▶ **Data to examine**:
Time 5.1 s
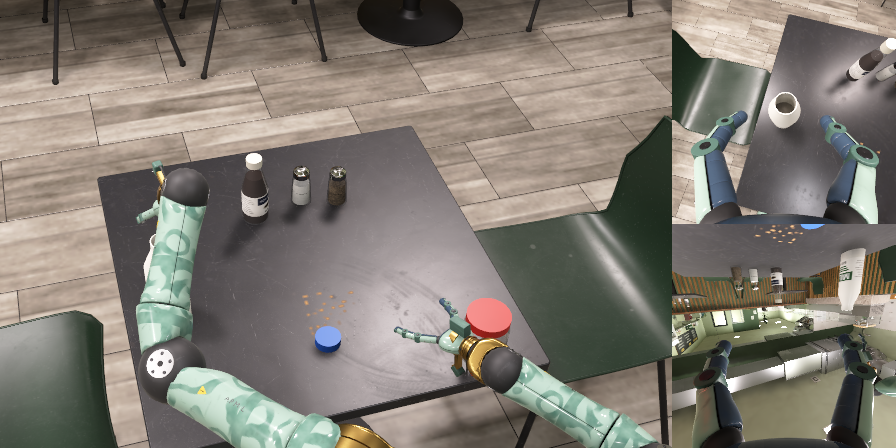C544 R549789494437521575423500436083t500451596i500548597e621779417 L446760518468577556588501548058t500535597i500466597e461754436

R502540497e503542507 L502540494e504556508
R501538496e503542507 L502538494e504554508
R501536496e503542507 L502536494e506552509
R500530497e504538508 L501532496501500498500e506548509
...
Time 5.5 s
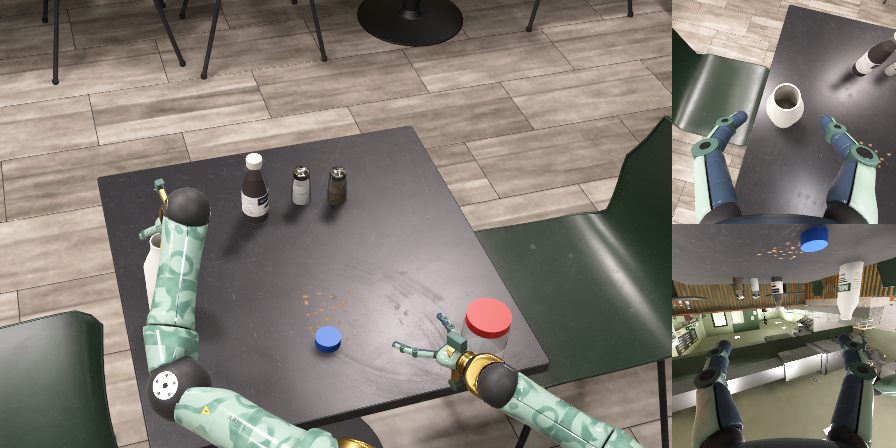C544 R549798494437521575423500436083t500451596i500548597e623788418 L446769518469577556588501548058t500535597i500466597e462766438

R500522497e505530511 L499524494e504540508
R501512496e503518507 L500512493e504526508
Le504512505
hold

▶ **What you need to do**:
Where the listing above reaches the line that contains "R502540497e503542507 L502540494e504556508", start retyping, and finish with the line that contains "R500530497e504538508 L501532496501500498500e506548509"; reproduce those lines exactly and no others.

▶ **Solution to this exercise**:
R502540497e503542507 L502540494e504556508
R501538496e503542507 L502538494e504554508
R501536496e503542507 L502536494e506552509
R500530497e504538508 L501532496501500498500e506548509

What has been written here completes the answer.